Recensione. Nicholas Terpstra: Ragazze perdute. Sesso e morte nella Firenze del Rinascimento

Saggio storico, giallo o romanzo storico? Leggendo Ragazze perdute. Sesso e morte nella Firenze del Rinascimento di Nicholas Terpstra, questa domanda si affaccia alla mente del lettore. Terpstra è docente di Storia all’Università di Toronto, quindi l’interrogativo non dovrebbe porsi, ma Ragazze perdute è un libro congegnato in modo molto particolare.

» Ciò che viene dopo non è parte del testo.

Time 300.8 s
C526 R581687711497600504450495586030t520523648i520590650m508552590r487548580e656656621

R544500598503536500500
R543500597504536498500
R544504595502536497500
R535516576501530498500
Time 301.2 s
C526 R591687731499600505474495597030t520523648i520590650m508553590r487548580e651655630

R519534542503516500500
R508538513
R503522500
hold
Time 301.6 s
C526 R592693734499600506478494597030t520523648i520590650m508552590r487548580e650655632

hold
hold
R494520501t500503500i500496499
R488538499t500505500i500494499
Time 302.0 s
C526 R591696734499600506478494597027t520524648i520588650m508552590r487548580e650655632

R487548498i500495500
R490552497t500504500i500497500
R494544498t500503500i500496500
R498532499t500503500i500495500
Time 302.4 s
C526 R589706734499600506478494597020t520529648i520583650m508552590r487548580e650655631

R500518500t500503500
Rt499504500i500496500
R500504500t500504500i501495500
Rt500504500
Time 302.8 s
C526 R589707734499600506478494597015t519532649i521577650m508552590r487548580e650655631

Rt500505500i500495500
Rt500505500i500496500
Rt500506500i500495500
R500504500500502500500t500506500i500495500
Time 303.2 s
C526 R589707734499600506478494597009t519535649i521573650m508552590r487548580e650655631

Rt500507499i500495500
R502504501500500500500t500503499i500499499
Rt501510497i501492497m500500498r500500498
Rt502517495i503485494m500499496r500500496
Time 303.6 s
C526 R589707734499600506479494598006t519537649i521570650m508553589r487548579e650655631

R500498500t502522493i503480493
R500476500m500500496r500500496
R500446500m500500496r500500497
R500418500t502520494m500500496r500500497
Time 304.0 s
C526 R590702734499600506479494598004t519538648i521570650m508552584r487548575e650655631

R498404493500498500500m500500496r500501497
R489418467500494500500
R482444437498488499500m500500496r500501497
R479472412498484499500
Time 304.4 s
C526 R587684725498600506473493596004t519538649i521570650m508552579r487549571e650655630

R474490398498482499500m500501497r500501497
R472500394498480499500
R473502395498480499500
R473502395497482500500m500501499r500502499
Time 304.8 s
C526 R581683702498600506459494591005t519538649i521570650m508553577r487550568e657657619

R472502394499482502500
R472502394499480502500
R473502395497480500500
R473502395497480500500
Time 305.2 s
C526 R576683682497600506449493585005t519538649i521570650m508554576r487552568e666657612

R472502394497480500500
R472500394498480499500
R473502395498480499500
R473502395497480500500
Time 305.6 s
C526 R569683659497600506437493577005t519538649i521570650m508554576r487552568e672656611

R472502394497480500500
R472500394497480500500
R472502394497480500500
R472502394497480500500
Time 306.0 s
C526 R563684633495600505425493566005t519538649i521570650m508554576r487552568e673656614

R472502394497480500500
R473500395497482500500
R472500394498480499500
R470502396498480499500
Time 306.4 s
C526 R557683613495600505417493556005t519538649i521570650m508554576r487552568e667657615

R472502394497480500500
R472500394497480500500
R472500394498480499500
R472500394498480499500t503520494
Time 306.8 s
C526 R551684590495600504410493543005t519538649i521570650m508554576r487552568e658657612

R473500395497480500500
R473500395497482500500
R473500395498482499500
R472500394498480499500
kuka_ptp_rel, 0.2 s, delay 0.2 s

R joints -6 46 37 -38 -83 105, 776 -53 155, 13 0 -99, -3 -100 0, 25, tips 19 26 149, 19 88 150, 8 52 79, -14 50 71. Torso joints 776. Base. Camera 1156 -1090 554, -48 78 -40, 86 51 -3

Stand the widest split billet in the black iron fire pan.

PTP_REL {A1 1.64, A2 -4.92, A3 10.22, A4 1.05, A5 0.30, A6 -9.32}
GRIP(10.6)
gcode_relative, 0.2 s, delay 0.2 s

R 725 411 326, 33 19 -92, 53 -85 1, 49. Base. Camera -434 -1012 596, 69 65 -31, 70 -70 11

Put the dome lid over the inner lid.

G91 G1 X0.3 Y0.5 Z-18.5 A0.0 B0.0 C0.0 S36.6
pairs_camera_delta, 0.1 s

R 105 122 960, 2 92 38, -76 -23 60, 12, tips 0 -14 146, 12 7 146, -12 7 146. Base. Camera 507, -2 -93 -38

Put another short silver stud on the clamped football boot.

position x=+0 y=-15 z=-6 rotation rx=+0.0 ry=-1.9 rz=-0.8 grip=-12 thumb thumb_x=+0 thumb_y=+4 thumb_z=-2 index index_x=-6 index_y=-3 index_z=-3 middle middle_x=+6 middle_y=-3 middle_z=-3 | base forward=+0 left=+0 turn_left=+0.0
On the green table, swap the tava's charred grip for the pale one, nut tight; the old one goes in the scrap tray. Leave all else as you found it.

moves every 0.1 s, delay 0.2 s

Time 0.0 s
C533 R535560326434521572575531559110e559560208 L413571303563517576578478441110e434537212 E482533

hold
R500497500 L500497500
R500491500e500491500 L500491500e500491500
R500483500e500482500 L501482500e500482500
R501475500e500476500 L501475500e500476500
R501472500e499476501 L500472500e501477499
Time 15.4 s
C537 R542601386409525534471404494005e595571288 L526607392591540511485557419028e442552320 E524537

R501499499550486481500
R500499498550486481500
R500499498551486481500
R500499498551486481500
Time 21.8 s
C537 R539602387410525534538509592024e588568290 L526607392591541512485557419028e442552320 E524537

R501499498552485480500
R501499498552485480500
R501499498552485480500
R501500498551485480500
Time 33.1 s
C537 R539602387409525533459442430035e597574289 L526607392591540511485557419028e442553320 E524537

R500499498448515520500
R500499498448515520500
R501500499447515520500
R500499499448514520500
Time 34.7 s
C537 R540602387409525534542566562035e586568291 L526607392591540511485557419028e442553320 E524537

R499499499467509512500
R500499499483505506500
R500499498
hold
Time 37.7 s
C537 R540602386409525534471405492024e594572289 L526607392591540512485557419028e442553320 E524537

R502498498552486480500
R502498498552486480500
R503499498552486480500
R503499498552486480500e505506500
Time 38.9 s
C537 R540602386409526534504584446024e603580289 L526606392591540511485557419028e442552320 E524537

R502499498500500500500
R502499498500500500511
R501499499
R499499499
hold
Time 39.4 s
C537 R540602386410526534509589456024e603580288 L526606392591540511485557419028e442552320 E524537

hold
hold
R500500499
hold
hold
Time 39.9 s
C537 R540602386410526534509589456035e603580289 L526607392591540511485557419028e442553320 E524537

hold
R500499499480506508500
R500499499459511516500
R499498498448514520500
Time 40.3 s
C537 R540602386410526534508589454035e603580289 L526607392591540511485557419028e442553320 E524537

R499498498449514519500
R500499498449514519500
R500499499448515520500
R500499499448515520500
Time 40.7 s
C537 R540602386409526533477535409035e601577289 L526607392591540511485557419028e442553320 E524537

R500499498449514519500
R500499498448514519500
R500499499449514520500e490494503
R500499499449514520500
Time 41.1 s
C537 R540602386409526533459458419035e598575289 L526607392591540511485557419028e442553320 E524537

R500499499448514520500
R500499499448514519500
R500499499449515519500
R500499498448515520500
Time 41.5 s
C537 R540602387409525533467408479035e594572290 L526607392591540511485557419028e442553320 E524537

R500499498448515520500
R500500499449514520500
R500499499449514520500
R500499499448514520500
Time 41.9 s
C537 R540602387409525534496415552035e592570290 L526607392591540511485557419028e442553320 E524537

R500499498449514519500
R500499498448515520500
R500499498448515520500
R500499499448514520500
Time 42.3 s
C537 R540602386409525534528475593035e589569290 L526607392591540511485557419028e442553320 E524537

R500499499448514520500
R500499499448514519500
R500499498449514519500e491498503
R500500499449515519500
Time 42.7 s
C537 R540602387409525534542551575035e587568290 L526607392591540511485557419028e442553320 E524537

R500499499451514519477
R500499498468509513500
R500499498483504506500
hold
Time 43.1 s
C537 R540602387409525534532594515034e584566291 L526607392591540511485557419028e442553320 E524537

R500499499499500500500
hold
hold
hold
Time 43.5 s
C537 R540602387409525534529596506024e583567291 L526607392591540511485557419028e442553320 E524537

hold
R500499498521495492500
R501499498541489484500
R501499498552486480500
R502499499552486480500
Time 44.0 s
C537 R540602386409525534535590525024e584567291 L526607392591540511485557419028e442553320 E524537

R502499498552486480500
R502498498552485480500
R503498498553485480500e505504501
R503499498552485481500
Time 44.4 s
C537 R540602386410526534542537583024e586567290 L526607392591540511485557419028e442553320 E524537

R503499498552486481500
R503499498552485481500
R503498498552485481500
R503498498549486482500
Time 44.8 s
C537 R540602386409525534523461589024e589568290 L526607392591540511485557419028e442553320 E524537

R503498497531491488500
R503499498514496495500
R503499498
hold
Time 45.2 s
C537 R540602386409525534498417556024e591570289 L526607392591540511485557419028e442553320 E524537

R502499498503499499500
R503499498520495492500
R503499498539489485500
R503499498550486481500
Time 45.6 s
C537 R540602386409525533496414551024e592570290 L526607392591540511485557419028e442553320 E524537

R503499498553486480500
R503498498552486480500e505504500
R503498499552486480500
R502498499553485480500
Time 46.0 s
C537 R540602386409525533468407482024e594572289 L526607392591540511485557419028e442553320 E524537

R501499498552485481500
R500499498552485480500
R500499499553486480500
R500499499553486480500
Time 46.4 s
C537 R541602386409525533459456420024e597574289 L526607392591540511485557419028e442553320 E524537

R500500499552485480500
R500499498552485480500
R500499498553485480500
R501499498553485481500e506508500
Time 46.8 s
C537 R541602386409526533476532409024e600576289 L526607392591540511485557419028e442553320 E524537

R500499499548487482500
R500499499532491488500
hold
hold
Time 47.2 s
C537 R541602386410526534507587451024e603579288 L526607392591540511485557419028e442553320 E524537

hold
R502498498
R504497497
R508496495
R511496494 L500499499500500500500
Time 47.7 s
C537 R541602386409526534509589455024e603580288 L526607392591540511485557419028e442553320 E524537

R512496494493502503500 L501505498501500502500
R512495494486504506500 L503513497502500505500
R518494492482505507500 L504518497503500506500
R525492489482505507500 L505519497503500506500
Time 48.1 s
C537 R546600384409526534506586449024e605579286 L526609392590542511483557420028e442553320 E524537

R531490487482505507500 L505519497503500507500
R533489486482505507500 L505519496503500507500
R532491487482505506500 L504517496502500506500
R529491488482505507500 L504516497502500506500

La ricerca prende spunto da un avvenimento piuttosto insolito: nella Casa della Pietà, una delle tante Opere Pie esistenti al tempo, fondata nel 1554 per proteggere le giovani dai pericoli della strada e, in primis, dalla possibilità che cadessero nella rete della prostituzione, nei primi 14 anni di vita dell’Istituto su 656 ragazze (e ragazzine, spesso poco più che bambine) soltanto 202 ne uscirono vive. Come mai una mortalità così alta?

La storia, si sa, è piena di misteri e per cercare di risolvere questa strana moria di donzelle l’A. spreme la non molta documentazione disponibile. Terpstra avanza il sospetto che, almeno per quel che riguarda quella più compromettente, sia stata fatta sparire. Perciò le sue fonti sono essenzialmente testamentarie e contabili. Che si siano verificati “tentativi di insabbiamento” (p. 231) o una probabile dispersione, allo storico poco deve importare: la storia si fa sui documenti, quando ci sono; quando mancano ci si può affidare ad altre fonti.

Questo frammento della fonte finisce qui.